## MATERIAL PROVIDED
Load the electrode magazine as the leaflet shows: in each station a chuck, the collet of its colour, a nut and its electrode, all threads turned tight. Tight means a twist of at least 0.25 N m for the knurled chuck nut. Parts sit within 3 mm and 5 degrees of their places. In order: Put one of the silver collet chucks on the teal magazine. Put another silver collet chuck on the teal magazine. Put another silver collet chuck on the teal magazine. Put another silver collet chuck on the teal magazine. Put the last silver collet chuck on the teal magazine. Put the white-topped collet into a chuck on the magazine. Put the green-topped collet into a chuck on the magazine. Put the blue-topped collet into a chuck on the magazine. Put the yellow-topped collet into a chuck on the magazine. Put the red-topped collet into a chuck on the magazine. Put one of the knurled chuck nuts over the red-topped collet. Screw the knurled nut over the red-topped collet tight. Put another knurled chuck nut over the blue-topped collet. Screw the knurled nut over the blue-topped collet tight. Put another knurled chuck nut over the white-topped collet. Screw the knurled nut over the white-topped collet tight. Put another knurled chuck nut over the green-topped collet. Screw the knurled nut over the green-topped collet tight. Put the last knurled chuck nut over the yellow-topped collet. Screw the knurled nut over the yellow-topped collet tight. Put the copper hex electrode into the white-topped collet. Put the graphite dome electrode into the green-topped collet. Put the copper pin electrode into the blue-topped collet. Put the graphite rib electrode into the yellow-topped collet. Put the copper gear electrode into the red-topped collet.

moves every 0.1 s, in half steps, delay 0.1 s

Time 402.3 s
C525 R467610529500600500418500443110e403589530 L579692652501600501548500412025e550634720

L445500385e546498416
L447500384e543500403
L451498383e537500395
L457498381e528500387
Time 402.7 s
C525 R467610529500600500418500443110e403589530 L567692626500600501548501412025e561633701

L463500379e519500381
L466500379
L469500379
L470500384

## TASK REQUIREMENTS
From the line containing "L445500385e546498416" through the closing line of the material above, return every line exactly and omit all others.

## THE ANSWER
L445500385e546498416
L447500384e543500403
L451498383e537500395
L457498381e528500387
Time 402.7 s
C525 R467610529500600500418500443110e403589530 L567692626500600501548501412025e561633701

L463500379e519500381
L466500379
L469500379
L470500384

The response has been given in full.